If you have a program that largely obtains CMS MSA approval when review thresholds are met, then Section 4.3 is not relevant except for MSAs that were under threshold. (However, I believe Section 4.3 targets settlements that meet CMS MSA review thresholds.)
On the other hand, if you have maintained a program that largely does not submit MSAs to CMS for approval, then the risk of MSA exhaustion and denial of injury-related medical is real.
Tower recommends taking a critical look at whether non-submit/evidence-based MSAs remain the best policy for you and the injured worker. Once plaintiff attorneys review this policy, they may not consider a non-CMS-approved MSA sufficient to protect their client’s access to Medicare for injury-related care in the future.

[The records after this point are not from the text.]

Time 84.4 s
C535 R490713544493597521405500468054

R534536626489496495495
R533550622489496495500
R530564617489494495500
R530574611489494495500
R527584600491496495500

Cost-Effective CMS-Approved MSAs are Possible
The non-submit MSA route has usually been taken based on an assumption that all CMS-approved MSAs contain unrealistic allocations. While there are some of those, Tower has found that MSA costs can be contained so that a CMS-approved MSA can pave the way to settlement. We do this through a clear understanding of CMS’s MSA pricing methodology and knowing exactly what will lead to MSA increases or development letters that delay CMS MSA approval. Tower proactively obtains records and physician statements or works with our clients to do this so cases can be settled without concern that CMS may deny payment for future injury-related medical care.